PLS by shopping cart without noise

Vasil Dachev avatar
Written by Vasil Dachev
Updated over a week ago


What is PLS by shopping cart

PLS by shopping cart compares Perceived Load Speed (PLS) for users who have items in their shopping cart versus those who don’t. This helps identify if cart state affects how fast the page feels to load.

PLS is Uxify’s real-user metric that reflects when the page visually feels ready. Since e-commerce experiences often personalize based on cart status, it’s crucial to ensure that personalization doesn’t degrade perceived speed.

Having items in the cart can trigger extra scripts, dynamic rendering, or personalized components — like cart drawers, recommendations, or banners — all of which can delay when the page appears visually ready.

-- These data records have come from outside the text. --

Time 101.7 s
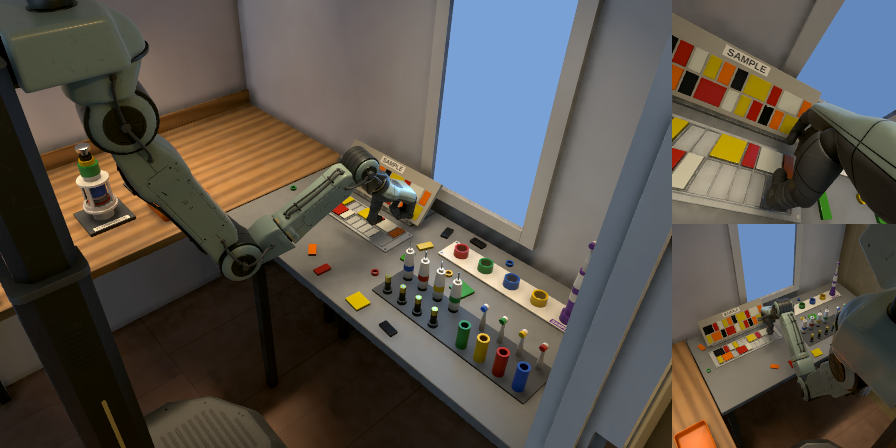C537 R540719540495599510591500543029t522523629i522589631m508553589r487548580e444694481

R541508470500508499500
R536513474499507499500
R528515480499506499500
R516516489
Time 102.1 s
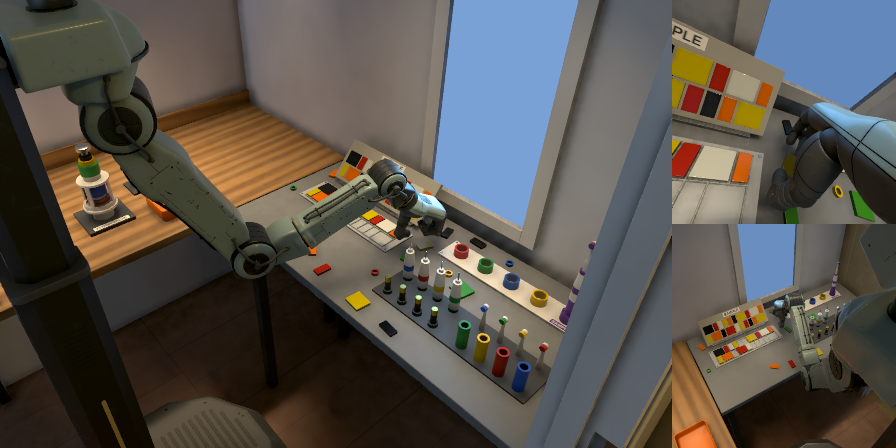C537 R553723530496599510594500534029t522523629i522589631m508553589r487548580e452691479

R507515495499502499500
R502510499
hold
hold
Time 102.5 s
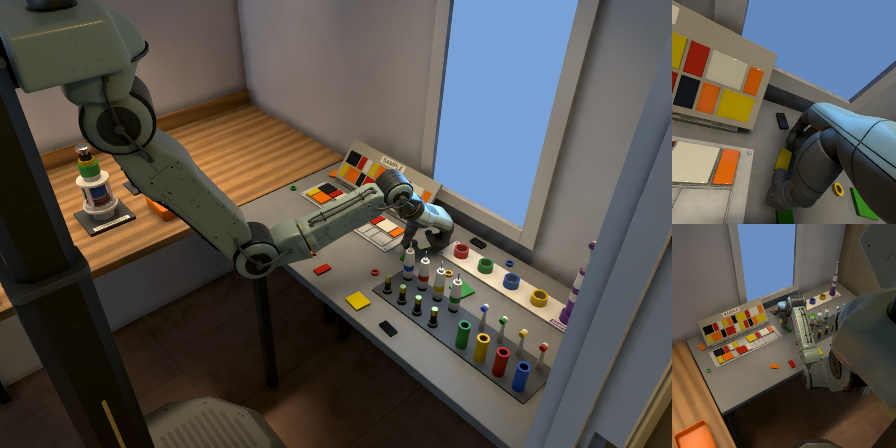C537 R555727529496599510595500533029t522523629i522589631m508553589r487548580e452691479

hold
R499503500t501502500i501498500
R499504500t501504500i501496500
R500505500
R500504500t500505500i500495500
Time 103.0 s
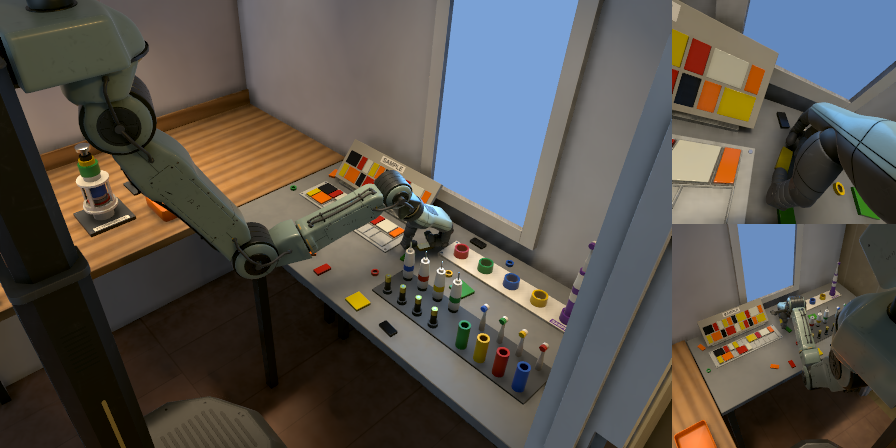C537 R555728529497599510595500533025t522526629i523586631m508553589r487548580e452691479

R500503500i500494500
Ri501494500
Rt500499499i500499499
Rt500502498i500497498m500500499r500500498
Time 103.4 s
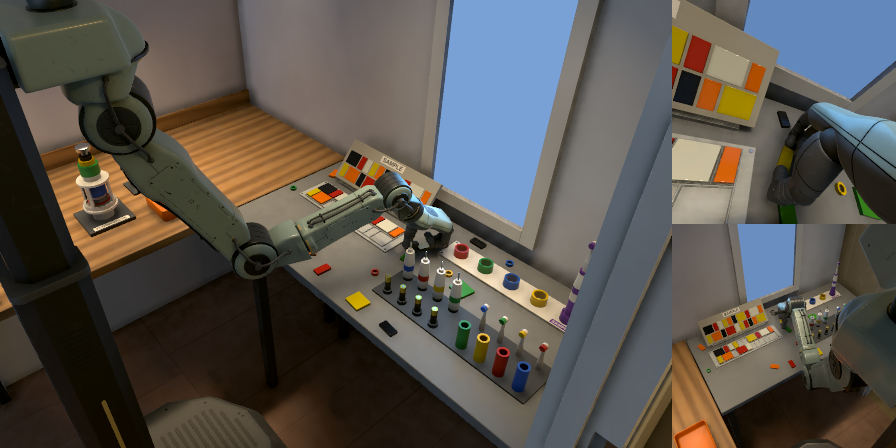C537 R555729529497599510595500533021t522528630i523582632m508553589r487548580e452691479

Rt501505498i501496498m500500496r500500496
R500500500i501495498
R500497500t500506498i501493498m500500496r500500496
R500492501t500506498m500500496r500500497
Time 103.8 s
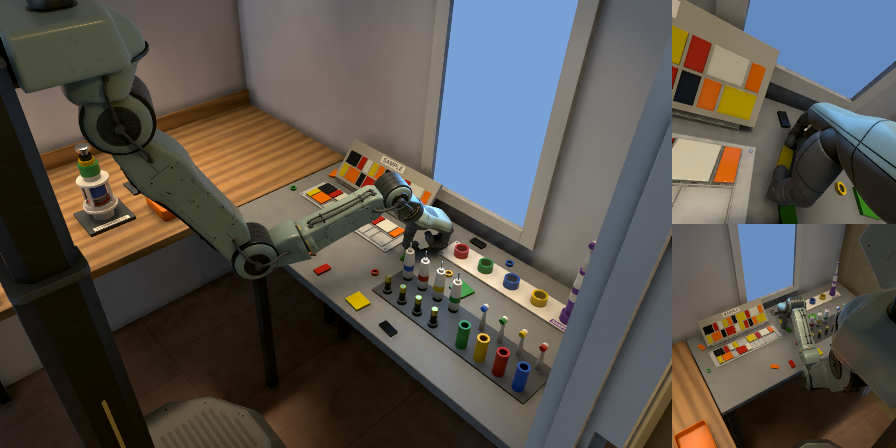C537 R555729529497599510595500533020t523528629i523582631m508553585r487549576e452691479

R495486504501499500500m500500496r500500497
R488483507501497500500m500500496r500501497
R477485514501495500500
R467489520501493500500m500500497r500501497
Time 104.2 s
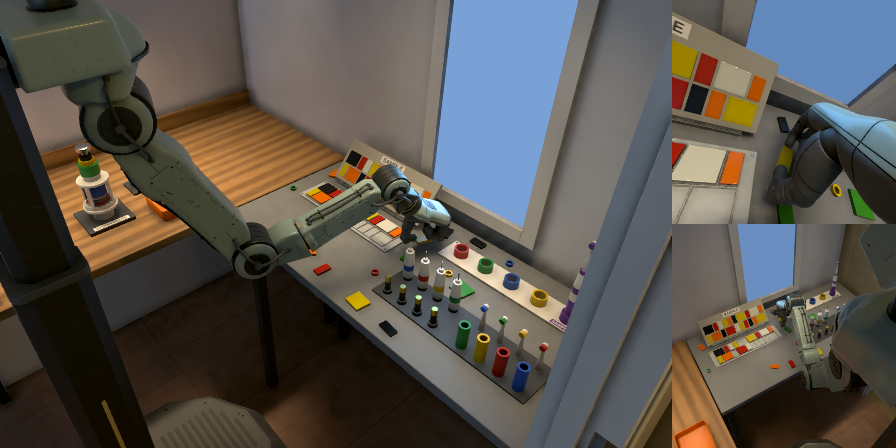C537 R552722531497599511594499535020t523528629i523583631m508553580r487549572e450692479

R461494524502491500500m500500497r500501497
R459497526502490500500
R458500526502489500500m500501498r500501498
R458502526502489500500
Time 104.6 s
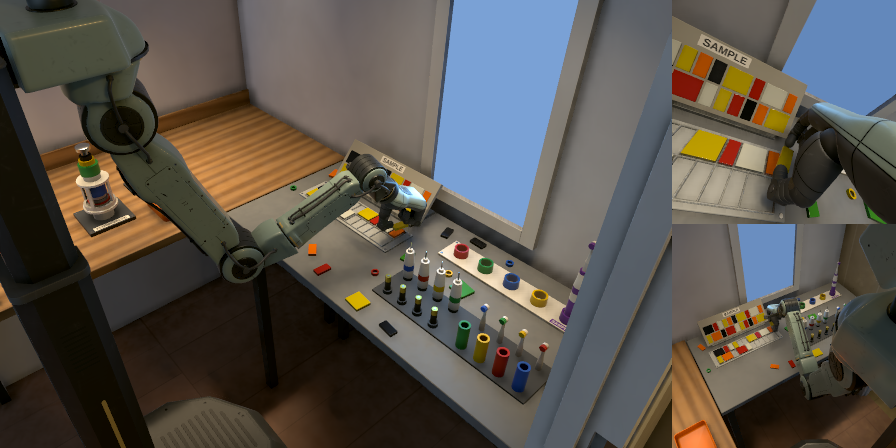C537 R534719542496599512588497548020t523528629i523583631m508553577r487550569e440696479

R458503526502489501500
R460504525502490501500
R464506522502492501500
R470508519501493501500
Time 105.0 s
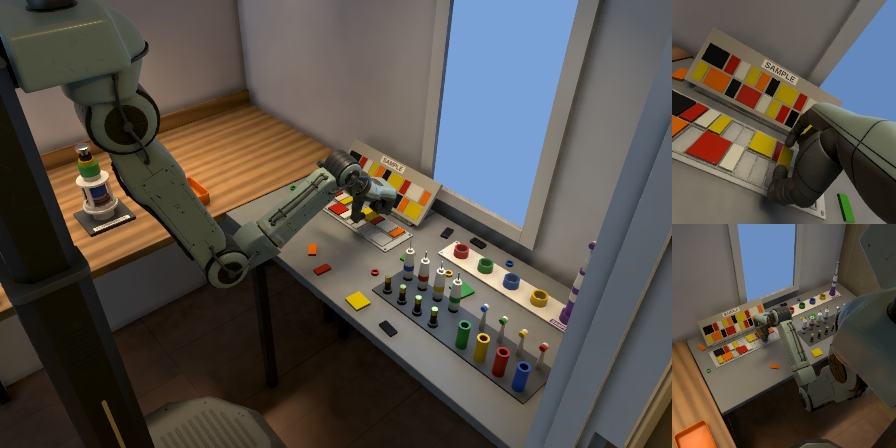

Healthy PLS by shopping cart sample


Should you worry

A healthy cart-related PLS means both groups — with and without items — experience fast perceived load times. This suggests that cart-dependent components are well optimized and don’t block visual readiness.

Unhealthy PLS by shopping cart sample

When the PLS is noticeably slower for users with items in the cart, it indicates that personalization, dynamic elements, or third-party scripts tied to the cart might be delaying perceived load completion.

Resolving unhealthy PLS by shopping cart

Go-to action plan to resolve an unhealthy PLS by shopping cart:

  1. Ask Uxi to analyze your PLS by shopping cart and suggest improvements.

  2. Use Filters to isolate sessions with items in the cart and check which pages have the highest PLS with the most traffic.

  3. Simulate LCP of the suspected lens to see if fixing it will resolve the PLS by shopping cart. If yes, this is where the resolution focus should be.

  4. Use an automated optimization tool like Navigation AI to improve your PLS by shopping cart.

  5. Once you’ve improved PLS, set an alert to be the first to know if it starts worsening again.